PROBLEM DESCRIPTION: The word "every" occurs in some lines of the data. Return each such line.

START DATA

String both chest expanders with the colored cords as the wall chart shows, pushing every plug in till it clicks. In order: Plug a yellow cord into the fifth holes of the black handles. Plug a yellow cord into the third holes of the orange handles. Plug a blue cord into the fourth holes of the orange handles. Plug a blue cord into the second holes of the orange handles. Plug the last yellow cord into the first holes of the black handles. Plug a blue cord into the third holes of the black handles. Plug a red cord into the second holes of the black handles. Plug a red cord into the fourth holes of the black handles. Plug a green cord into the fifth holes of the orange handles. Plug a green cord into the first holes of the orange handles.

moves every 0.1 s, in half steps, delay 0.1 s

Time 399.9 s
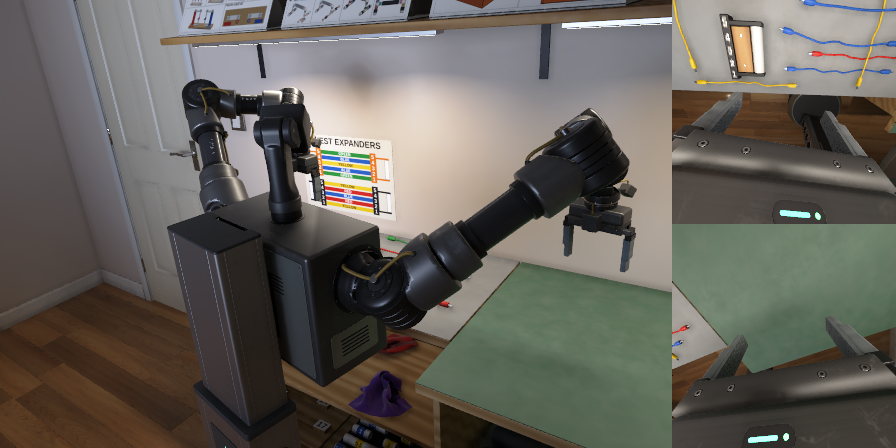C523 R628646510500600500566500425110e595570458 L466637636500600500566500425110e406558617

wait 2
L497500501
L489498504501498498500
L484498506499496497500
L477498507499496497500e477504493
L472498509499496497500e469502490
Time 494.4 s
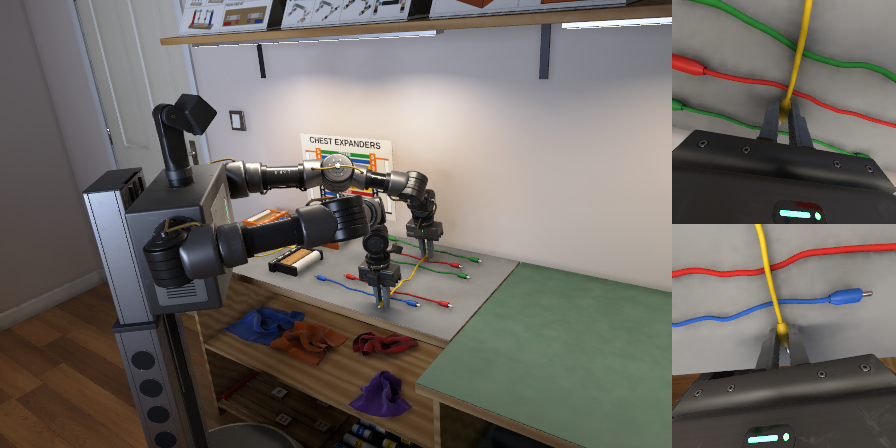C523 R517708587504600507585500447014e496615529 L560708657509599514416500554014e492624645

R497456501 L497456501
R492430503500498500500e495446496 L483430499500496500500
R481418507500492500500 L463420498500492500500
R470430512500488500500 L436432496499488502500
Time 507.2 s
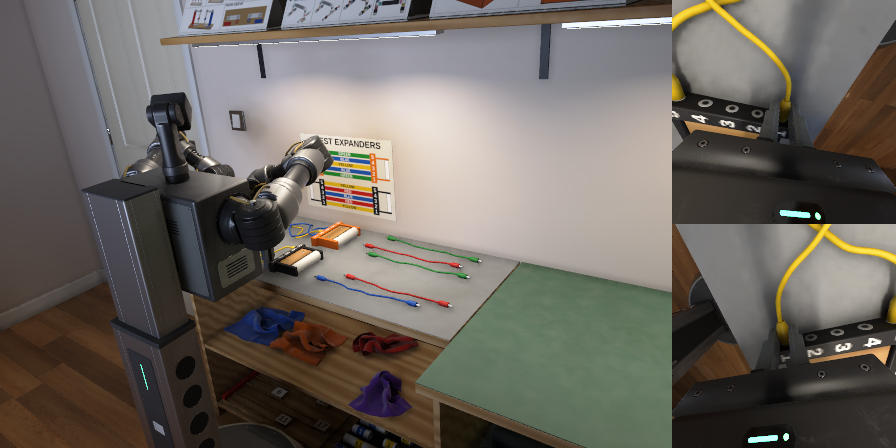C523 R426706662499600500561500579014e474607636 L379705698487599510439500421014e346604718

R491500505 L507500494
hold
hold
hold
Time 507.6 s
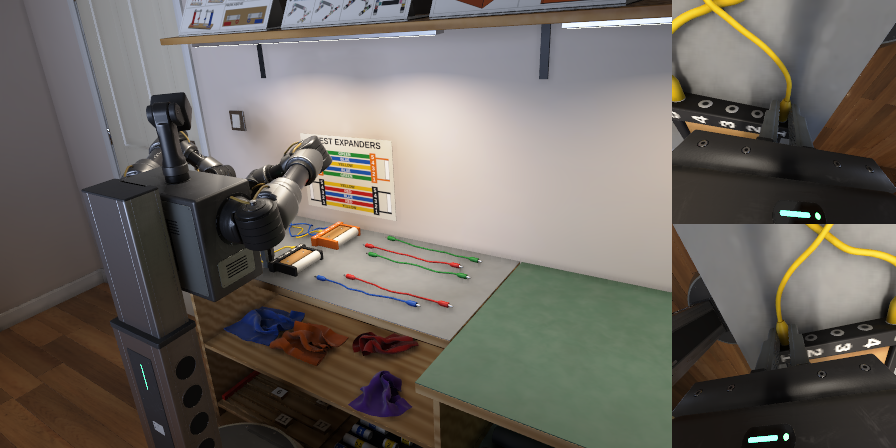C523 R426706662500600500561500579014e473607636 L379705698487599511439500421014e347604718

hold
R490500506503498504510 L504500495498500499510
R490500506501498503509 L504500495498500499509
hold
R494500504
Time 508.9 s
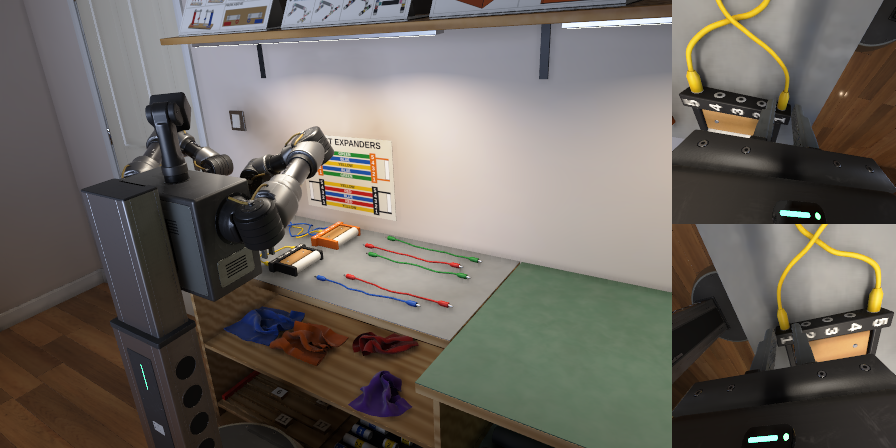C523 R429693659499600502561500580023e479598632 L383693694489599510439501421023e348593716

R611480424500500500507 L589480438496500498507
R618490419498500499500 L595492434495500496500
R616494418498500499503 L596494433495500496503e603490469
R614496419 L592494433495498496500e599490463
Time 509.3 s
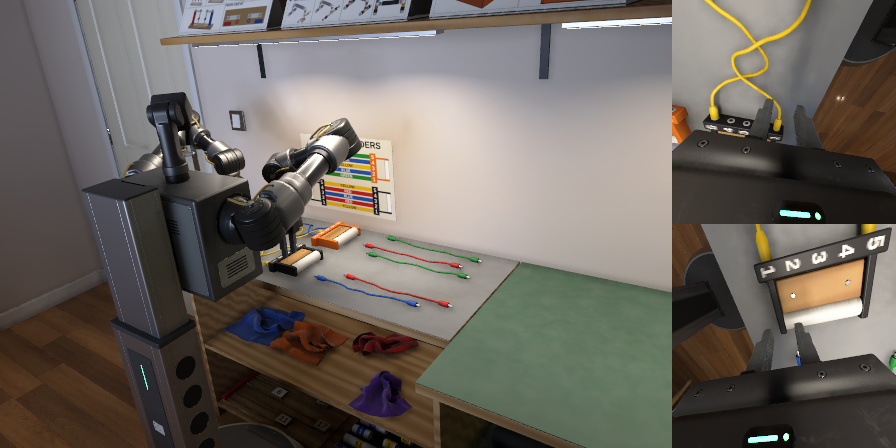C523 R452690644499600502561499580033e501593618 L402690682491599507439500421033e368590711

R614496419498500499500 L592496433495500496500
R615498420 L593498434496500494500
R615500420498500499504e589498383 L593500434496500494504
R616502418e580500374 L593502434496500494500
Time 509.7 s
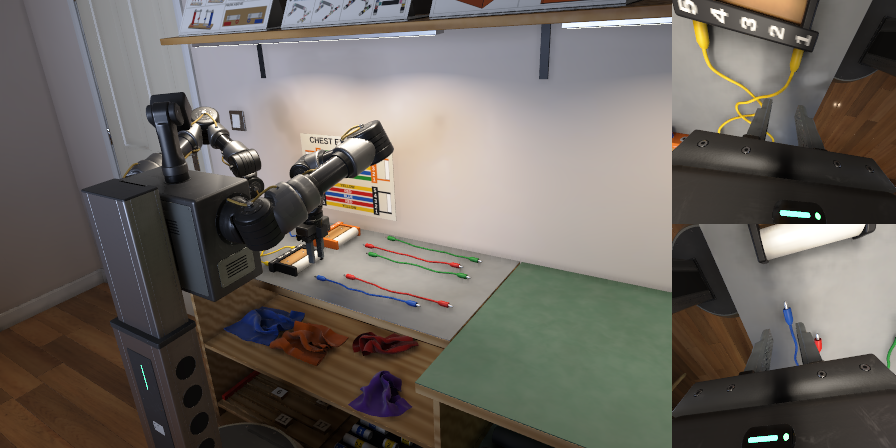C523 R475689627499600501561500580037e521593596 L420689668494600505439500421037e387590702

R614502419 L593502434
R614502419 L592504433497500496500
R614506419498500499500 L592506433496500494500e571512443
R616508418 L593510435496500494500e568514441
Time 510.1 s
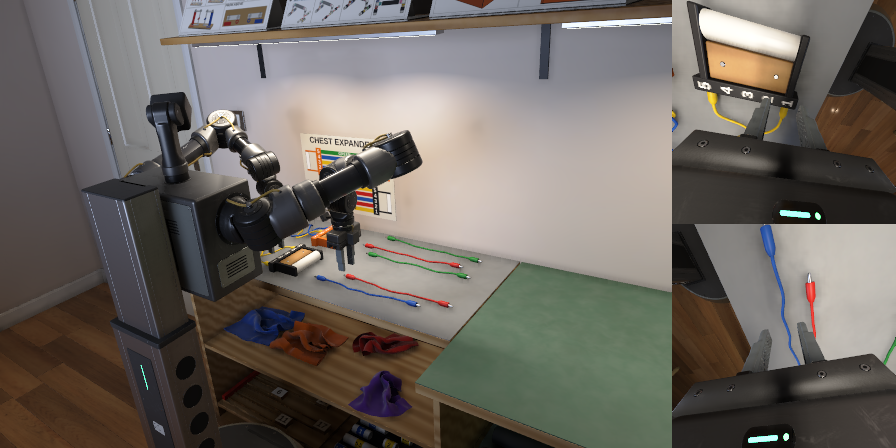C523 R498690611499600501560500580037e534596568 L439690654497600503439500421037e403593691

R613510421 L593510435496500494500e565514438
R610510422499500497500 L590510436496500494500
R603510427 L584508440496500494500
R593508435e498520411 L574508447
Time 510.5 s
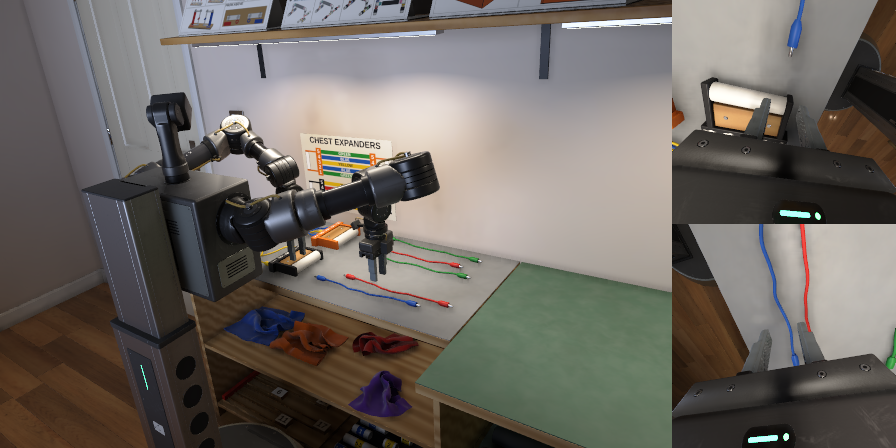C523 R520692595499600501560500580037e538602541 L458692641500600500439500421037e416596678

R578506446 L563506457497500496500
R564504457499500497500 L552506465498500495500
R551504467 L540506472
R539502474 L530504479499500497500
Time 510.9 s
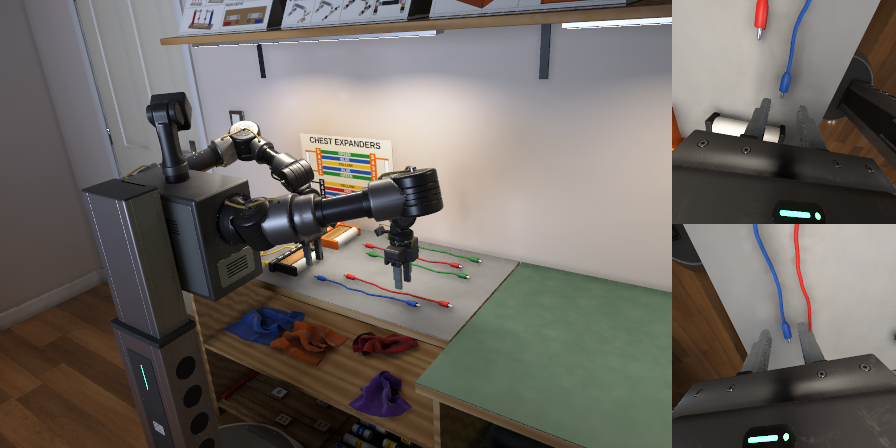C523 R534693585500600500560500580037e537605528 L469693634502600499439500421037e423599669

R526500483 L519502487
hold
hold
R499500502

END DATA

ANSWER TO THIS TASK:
String both chest expanders with the colored cords as the wall chart shows, pushing every plug in till it clicks. In order: Plug a yellow cord into the fifth holes of the black handles. Plug a yellow cord into the third holes of the orange handles. Plug a blue cord into the fourth holes of the orange handles. Plug a blue cord into the second holes of the orange handles. Plug the last yellow cord into the first holes of the black handles. Plug a blue cord into the third holes of the black handles. Plug a red cord into the second holes of the black handles. Plug a red cord into the fourth holes of the black handles. Plug a green cord into the fifth holes of the orange handles. Plug a green cord into the first holes of the orange handles.
moves every 0.1 s, in half steps, delay 0.1 s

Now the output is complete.